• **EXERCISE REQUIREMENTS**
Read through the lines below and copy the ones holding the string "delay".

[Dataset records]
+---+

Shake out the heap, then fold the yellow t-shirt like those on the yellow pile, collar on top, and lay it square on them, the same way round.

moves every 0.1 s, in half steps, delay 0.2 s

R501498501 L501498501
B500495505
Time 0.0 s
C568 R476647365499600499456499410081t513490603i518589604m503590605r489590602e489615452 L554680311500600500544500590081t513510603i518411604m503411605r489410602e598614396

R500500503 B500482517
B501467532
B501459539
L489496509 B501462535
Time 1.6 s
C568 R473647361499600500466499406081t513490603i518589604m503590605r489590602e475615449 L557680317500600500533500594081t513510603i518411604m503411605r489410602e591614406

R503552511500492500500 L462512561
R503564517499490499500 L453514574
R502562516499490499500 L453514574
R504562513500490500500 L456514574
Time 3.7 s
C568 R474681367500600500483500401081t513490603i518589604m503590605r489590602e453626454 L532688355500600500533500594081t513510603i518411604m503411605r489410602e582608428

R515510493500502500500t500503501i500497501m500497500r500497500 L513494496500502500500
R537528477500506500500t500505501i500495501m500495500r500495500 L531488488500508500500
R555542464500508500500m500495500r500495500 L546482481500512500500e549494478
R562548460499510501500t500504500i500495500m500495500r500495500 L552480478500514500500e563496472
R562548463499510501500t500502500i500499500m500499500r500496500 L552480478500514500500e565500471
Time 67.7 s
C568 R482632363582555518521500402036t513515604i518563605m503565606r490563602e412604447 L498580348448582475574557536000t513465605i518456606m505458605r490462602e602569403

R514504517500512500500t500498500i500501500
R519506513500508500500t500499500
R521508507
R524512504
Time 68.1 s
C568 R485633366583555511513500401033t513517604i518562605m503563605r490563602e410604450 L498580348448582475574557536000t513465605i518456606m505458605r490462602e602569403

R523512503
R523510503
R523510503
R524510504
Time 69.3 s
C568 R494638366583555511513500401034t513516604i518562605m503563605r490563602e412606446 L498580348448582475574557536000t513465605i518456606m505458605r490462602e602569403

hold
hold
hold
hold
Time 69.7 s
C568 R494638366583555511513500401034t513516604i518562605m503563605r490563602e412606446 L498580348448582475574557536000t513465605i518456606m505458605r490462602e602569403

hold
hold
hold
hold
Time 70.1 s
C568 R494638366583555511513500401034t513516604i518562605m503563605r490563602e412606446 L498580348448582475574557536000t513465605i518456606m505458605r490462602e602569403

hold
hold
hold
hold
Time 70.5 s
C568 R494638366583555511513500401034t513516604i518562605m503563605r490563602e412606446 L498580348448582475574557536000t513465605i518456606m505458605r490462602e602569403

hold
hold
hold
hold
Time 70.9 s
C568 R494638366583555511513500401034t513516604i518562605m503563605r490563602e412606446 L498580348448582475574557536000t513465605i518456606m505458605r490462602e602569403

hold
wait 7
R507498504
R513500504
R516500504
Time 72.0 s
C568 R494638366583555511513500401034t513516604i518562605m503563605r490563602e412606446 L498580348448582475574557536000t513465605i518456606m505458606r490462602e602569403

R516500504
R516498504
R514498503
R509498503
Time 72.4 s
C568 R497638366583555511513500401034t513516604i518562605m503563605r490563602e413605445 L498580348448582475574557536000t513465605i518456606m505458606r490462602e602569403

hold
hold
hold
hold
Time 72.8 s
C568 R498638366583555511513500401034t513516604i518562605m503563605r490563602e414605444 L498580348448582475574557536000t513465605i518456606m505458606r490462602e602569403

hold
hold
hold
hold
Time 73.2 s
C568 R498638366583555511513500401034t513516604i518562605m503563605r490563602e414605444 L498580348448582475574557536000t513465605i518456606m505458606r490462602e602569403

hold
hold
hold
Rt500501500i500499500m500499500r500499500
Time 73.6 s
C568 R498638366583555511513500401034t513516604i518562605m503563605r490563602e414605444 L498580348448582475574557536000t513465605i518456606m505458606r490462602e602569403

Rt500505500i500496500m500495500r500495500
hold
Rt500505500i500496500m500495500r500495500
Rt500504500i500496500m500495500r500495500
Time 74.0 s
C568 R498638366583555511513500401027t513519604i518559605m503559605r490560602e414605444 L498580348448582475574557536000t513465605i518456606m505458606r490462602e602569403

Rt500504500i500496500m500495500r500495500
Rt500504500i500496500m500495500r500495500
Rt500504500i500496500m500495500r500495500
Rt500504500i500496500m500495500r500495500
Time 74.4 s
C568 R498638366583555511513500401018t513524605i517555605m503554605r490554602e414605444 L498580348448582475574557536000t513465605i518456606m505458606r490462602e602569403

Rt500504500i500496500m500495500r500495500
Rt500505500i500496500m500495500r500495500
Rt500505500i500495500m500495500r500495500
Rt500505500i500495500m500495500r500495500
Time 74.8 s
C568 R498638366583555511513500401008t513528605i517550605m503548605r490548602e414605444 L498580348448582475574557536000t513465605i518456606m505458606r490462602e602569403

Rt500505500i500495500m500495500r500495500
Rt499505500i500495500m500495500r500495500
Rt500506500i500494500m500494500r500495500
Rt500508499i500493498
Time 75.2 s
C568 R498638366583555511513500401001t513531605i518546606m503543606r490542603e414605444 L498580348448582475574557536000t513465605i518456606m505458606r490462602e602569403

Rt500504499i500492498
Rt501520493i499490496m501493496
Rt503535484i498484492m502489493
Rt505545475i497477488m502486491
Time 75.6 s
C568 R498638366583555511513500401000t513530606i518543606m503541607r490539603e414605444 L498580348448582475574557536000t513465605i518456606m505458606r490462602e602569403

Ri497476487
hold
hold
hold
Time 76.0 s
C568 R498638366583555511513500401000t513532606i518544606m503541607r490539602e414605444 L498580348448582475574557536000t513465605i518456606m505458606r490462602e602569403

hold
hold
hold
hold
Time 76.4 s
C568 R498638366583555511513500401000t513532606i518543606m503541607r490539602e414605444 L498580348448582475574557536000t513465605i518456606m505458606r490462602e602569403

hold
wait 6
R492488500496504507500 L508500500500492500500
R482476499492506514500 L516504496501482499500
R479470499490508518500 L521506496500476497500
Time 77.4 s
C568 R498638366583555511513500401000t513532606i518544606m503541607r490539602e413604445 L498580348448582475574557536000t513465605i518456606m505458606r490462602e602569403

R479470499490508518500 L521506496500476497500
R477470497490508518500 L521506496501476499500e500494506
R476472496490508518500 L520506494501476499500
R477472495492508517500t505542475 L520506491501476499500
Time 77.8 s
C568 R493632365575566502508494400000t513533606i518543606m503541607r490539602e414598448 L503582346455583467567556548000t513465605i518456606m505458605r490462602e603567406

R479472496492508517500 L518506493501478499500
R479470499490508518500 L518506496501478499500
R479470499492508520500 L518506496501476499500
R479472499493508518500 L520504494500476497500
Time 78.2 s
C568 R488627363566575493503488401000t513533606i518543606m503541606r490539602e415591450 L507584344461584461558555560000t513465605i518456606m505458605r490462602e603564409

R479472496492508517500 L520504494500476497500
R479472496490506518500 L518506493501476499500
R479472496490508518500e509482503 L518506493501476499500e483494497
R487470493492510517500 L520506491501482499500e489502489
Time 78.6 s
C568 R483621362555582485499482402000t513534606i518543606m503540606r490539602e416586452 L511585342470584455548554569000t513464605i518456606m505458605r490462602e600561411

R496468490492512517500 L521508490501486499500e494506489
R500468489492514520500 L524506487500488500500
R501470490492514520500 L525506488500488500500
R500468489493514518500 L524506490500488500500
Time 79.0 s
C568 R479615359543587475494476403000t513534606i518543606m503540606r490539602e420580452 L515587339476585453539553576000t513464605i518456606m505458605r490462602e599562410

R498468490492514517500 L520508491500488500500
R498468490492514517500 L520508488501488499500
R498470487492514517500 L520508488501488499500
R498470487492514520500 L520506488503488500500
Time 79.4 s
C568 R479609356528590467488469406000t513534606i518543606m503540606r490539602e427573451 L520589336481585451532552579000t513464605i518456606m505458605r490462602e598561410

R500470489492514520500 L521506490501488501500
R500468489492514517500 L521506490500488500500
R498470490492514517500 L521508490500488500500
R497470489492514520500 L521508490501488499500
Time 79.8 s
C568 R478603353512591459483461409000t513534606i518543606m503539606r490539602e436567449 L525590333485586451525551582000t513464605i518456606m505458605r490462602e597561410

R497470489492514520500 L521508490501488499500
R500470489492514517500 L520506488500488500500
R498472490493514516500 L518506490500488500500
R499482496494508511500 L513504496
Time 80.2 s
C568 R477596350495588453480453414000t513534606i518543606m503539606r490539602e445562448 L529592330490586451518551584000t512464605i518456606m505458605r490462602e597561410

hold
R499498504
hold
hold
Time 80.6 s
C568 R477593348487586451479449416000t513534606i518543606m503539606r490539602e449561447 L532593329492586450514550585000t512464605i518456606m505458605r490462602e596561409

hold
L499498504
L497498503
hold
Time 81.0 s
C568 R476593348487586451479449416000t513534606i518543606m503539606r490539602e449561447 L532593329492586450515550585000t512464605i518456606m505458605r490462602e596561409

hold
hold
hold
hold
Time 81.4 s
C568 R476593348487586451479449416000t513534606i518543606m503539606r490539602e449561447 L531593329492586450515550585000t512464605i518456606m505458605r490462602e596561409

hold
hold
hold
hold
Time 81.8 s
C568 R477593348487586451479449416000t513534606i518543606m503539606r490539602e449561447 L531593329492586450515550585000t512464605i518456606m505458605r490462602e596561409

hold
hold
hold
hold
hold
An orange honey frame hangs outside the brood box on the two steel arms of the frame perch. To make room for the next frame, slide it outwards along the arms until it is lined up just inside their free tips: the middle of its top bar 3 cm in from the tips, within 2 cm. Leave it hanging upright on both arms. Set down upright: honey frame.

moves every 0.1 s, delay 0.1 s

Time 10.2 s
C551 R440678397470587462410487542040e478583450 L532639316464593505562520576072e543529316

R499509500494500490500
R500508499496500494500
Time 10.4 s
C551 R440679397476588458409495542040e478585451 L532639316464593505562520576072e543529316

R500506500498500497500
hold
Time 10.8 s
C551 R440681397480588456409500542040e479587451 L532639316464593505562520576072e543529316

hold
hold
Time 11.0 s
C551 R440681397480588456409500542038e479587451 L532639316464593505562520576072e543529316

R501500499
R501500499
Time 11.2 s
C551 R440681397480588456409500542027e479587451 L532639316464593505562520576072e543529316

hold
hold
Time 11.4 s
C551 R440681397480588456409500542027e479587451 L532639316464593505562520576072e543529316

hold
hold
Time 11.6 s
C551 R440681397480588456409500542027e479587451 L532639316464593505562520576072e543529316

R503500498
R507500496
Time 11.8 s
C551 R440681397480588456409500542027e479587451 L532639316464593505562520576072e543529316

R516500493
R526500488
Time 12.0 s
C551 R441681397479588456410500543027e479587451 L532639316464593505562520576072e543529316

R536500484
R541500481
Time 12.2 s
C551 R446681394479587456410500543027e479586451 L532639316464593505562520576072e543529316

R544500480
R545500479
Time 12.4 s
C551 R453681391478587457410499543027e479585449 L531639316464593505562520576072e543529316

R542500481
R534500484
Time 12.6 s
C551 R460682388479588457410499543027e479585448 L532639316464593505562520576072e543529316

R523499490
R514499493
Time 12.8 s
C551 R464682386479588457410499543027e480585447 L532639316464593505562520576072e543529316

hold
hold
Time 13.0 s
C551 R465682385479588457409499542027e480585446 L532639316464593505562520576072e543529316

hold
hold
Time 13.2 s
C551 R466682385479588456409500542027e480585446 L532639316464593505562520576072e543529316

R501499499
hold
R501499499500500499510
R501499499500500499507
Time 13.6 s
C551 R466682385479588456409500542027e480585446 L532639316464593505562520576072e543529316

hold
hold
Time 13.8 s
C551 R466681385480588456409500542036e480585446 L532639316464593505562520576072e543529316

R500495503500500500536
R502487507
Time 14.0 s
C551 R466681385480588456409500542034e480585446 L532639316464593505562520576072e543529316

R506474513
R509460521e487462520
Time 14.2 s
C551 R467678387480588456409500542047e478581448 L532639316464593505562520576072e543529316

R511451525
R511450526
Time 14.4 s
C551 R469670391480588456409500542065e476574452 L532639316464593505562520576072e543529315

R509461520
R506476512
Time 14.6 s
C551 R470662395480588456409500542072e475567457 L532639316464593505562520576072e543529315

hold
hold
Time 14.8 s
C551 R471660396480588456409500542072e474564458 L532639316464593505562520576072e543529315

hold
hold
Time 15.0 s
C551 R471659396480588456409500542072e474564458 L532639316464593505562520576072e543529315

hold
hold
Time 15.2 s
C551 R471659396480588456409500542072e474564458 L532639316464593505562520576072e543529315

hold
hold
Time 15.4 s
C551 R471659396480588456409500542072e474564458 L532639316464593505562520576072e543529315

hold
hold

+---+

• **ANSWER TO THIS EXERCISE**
moves every 0.1 s, in half steps, delay 0.2 s
moves every 0.1 s, delay 0.1 s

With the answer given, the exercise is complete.